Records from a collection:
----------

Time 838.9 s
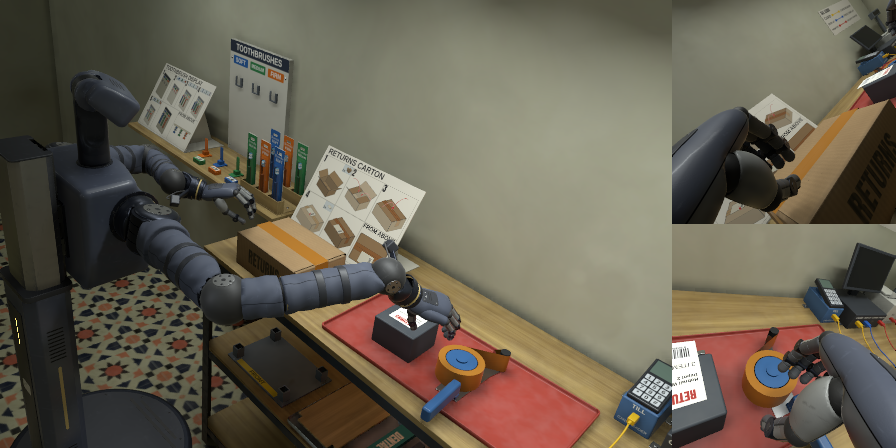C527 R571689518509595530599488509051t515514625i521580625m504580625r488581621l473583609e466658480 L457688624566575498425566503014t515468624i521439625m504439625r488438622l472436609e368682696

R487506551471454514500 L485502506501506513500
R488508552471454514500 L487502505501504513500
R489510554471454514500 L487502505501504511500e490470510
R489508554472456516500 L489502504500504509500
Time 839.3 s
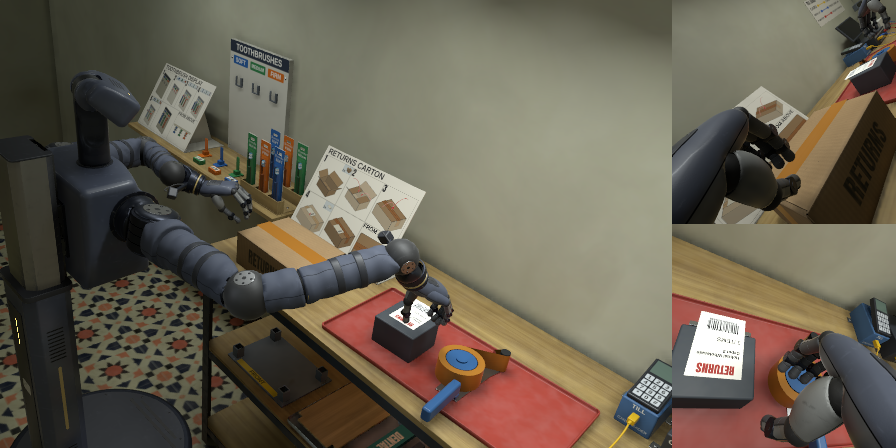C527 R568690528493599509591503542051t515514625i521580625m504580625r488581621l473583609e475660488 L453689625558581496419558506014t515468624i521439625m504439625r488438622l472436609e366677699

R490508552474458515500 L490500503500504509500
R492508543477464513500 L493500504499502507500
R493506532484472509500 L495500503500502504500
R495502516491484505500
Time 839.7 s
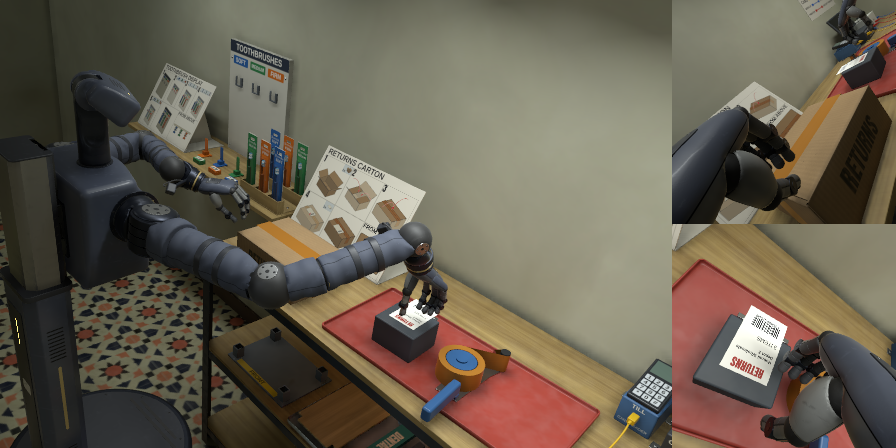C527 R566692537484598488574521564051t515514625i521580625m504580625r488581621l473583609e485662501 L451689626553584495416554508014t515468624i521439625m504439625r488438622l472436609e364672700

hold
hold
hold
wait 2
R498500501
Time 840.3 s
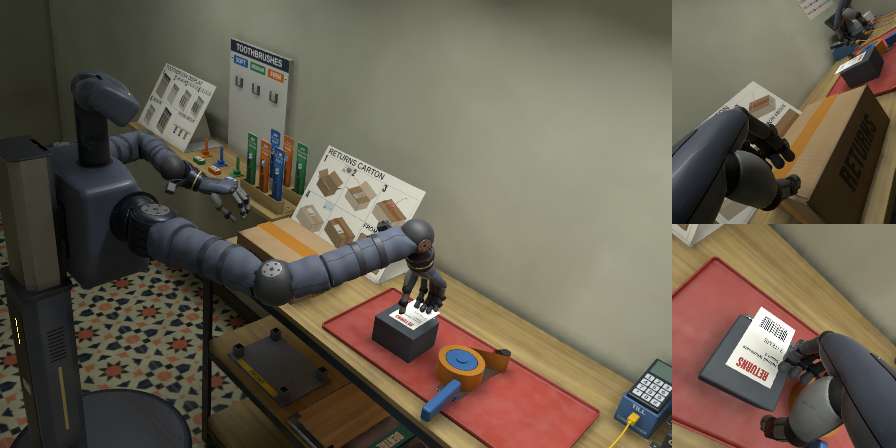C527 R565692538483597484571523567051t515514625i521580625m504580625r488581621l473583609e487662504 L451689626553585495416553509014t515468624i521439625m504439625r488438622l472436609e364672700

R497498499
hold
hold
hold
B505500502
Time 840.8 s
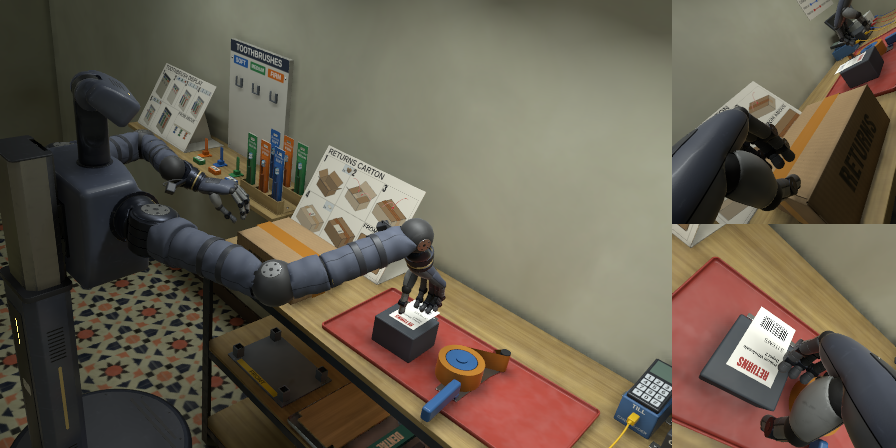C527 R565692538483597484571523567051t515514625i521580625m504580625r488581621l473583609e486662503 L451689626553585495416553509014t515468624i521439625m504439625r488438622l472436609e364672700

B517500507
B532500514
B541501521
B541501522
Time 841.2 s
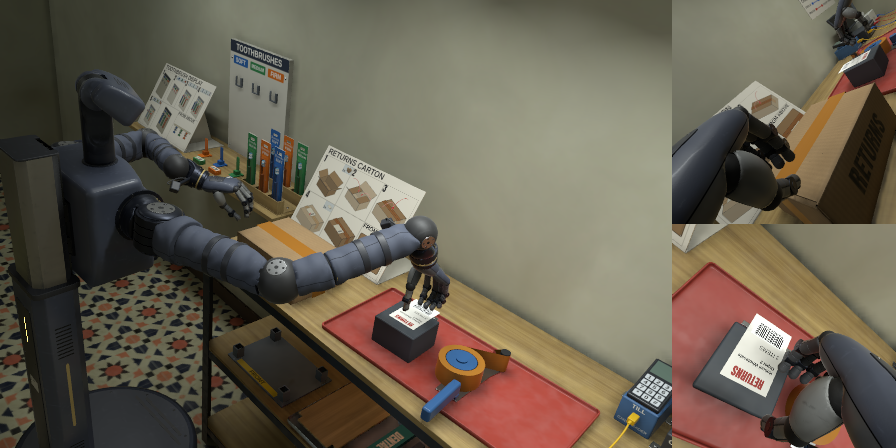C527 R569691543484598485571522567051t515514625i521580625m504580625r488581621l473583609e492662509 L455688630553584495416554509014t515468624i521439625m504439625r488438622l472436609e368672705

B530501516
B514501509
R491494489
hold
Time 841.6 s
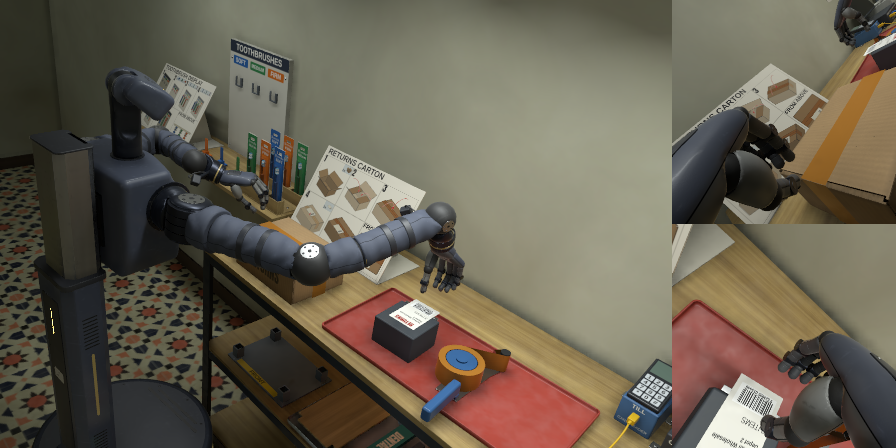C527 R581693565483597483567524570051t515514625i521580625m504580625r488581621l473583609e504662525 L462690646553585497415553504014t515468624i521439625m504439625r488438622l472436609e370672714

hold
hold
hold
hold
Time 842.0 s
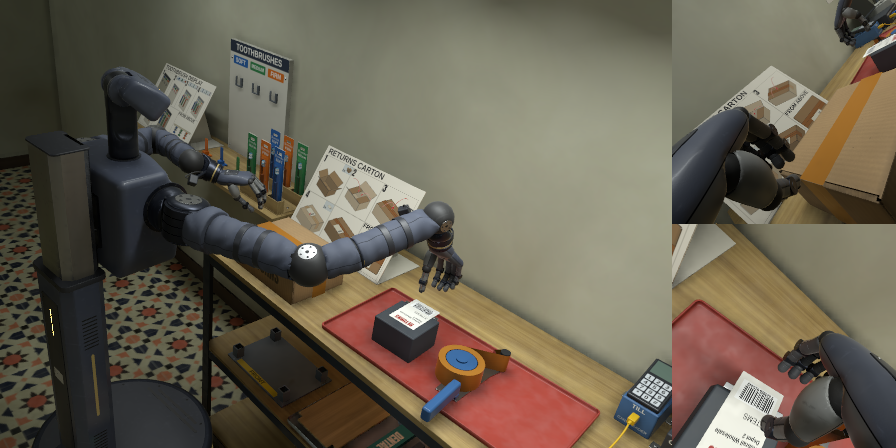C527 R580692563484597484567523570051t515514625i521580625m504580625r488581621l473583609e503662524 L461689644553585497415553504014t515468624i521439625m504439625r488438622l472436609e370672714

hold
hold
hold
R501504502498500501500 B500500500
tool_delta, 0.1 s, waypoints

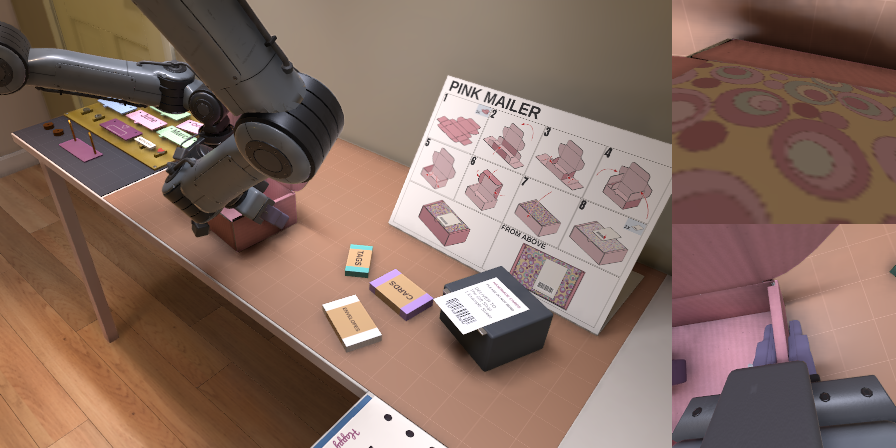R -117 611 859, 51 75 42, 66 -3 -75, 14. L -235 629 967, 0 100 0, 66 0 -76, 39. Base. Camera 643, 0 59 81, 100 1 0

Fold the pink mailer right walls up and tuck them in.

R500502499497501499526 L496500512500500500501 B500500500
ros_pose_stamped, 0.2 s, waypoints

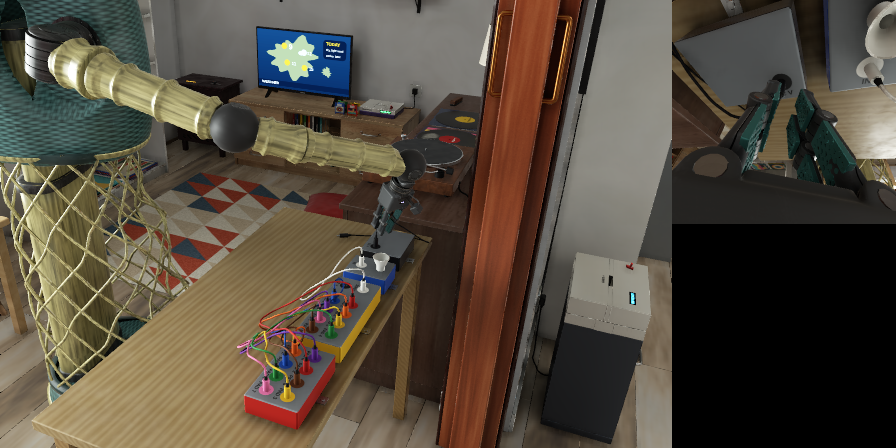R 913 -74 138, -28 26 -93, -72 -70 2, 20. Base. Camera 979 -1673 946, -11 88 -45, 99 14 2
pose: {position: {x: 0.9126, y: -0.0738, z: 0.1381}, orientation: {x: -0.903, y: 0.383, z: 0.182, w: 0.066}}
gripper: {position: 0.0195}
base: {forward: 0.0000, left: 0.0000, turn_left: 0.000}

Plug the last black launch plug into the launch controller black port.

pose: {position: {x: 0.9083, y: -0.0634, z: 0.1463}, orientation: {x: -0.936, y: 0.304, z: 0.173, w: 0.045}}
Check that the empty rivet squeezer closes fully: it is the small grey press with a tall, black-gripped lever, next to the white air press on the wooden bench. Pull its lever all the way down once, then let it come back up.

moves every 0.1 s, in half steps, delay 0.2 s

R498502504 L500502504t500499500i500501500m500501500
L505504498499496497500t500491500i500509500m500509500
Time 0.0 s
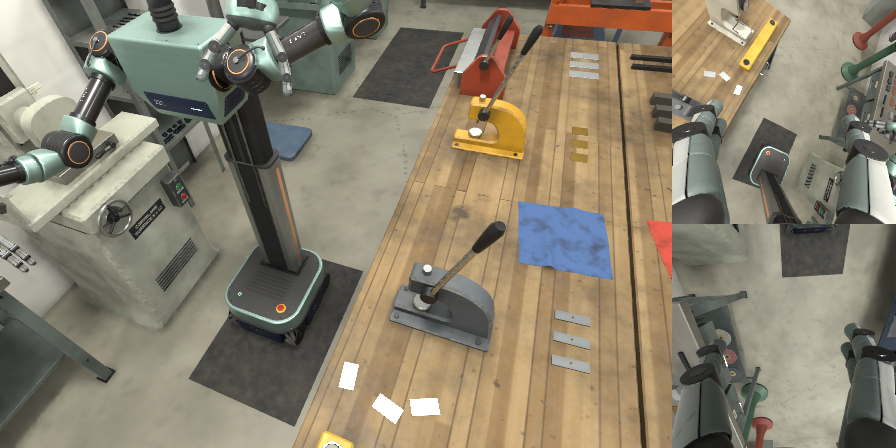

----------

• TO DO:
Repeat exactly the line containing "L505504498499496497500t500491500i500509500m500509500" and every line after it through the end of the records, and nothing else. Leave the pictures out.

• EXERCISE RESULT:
L505504498499496497500t500491500i500509500m500509500
Time 0.0 s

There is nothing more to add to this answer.